Give this version of the script a shot: https://gist.github.com/rachtsingh/17387f86a5d34cdcf495537610ef0b62
I'll try to get it merged in the next patch.
Just to check for others - do you have ExLlama installed? I think this line means that your QuantLinears are auto_gptq.nn_modules.qlinear.qlinear_exllama.QuantLinear instead of the GeneralQuantLinear I see, and then the classname check triggers. You can also just patch that one line of export.py if you'd like.
Yes - that fixed it - thank you!
Do not have ExLlama installed as far as I know...
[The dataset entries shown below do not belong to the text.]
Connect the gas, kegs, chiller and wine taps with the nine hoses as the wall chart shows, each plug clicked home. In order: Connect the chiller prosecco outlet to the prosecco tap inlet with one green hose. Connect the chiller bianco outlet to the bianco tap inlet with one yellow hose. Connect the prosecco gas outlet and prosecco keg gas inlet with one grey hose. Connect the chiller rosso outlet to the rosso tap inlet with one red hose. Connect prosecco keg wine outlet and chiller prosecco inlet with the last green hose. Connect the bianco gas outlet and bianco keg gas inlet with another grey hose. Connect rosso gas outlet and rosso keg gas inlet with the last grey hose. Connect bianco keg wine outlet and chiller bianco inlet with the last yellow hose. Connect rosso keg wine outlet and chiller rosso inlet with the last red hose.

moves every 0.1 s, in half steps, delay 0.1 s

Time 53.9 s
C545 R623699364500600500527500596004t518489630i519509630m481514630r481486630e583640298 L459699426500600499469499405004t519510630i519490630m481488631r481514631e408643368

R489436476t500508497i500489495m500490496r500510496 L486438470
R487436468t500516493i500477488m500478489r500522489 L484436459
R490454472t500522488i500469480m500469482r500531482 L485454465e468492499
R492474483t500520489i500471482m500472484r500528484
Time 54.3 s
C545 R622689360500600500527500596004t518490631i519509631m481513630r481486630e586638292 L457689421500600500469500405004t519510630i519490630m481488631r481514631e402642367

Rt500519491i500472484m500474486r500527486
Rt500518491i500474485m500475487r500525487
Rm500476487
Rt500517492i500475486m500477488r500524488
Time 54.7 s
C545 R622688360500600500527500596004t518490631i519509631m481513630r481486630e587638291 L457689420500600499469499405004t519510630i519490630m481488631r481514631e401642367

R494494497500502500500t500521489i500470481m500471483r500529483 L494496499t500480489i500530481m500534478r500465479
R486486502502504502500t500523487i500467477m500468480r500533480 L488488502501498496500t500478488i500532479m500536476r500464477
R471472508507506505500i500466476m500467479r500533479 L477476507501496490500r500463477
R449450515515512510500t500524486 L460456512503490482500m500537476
That said, when I go to run the bin generated with the new script, I am getting this exception:
$ target/release/llama2_rs -c l70b.act64.bin -t 0.0 -s 11 -p "The only thing"
thread 'main' panicked at src/main.rs:106:9:
assertion `left == right` failed
left: 38760382468
right: 41166864388
note: run with `RUST_BACKTRACE=1` environment variable to display a backtrace
I've compiled with the following config, which I think is correct from the README.md:
"--cfg", 'model_size="70B"',
"--cfg", 'quant="Q_4"',
"--cfg", 'group_size="64"']
@timfpark I'm getting the same error after following instructions on this thread - did you end up getting it working?